Train horns sound at some R Line light rail crossings
Posted on 10.31.16
Light rail trains are becoming a common sight in Aurora as testing is underway on several portions of the R Line.
While light rail trains are generally quiet-running, they will soon begin sounding their horns in the standardized "long, long, short, long" pattern at more than a dozen gated crossings in the newly-constructed 10.5-mile stretch of rail that runs from Nine Mile Station to Peoria Station through Aurora and Denver.
RTD standard operating procedures require the sounding of train horns at all gated crossings.
However, not all crossings on the R Line are alike.
Different types of crossings
Out of a total of 29 crossings on the R Line between Nine Mile Station and Peoria Station, 13 are gated crossings.
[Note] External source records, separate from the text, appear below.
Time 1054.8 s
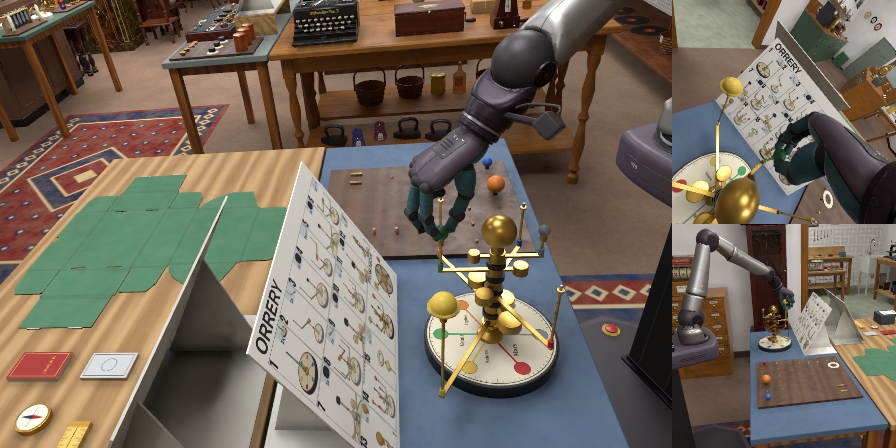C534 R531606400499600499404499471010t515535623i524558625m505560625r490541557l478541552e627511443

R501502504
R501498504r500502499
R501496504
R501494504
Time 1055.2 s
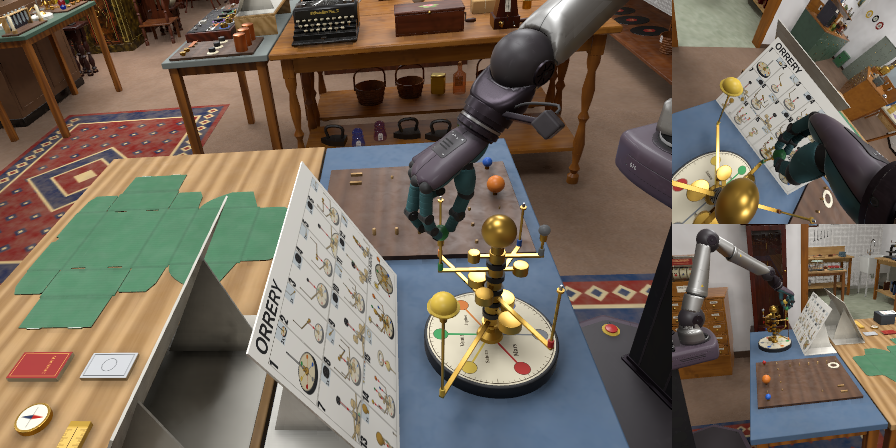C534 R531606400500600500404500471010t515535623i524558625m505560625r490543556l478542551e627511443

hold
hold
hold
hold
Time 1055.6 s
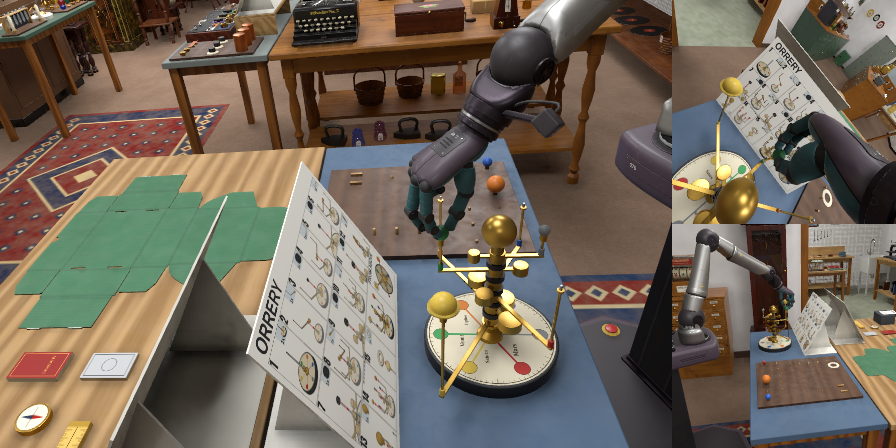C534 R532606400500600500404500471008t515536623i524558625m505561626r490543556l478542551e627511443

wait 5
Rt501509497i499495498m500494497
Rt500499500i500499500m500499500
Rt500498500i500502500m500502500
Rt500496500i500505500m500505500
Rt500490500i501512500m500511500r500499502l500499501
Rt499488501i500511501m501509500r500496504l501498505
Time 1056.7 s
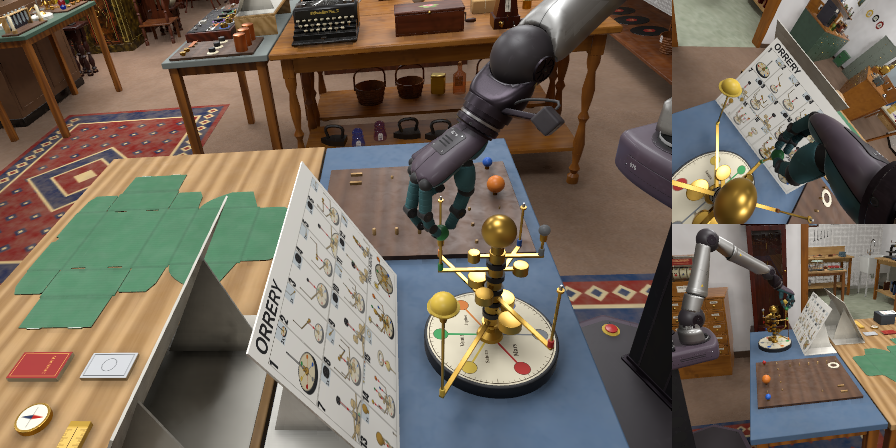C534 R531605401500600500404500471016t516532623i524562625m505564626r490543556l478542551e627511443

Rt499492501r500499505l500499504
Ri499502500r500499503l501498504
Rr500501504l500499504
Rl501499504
Some intersections have flashing lights and railroad bells on the crossing gates, while crossings that run with the traffic signal do not have bells or flashing lights.
Given the large number of intersections in Aurora with train crossings, people are curious to know if the train horns will continue to sound at all crossings once the line is open for service.
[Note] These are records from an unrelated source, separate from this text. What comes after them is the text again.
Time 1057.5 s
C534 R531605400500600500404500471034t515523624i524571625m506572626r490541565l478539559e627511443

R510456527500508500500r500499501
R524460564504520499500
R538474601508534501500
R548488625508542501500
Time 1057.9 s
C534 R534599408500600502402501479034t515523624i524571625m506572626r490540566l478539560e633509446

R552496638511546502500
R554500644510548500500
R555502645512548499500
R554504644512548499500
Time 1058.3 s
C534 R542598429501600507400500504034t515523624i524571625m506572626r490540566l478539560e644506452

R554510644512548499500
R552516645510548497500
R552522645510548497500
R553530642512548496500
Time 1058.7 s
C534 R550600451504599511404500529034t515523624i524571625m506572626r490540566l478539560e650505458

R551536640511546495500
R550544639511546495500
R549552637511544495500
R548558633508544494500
Horns sound at gated crossings
"Train horns will sound at all gated crossings during simulated service, which will take place prior to opening of the line," RTD Design Manager Paul von Fay said.
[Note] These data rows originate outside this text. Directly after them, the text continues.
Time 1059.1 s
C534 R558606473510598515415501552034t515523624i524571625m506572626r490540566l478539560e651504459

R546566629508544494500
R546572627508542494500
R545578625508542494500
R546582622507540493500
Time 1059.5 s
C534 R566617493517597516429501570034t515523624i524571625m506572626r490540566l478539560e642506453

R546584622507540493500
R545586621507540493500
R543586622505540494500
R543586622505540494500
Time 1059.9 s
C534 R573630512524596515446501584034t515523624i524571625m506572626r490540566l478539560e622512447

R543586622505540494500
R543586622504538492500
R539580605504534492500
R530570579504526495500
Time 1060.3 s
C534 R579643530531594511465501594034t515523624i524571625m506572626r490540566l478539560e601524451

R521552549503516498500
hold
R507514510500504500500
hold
He explained that the PUC has jurisdiction over all light rail crossings, whether they are at-grade or grade separated. "Their priority is the safety of the grade crossings."
Von Fay notes that there are some locations along the R Line that have been designated as "crossings operating under modified operating rules."
They include intersections adjacent to:
- The Landon Park apartments (north of the Alameda Avenue and Sable Boulevard intersection)
- Alongside the Cherry Grove apartment complex (near Sable Boulevard and Ellsworth Avenue).
RTD has requested modifications to standard operating procedures regarding sounding of train horns in order to mitigate noise impacts to residents of the apartments.
At the East Alameda Avenue and South Sable Boulevard intersection, "wayside horns" will be used instead of the regular train horn. A wayside horn, mounted on a pole and aimed at traffic, replaces a train horn as a noise mitigation measure.
Be alert and stay safe
Von Fay says that while signals, signs, lights, whistles and horns are important safety aids, state law prohibits motorists and pedestrians from entering a crossing when the bells are ringing and lights are flashing.
He cautions motorists and pedestrians alike to always follow safety signs and to obey warning devices such as flashing red lights and gate arms.
"We tell people they should always stay alert around trains and never stop on the tracks."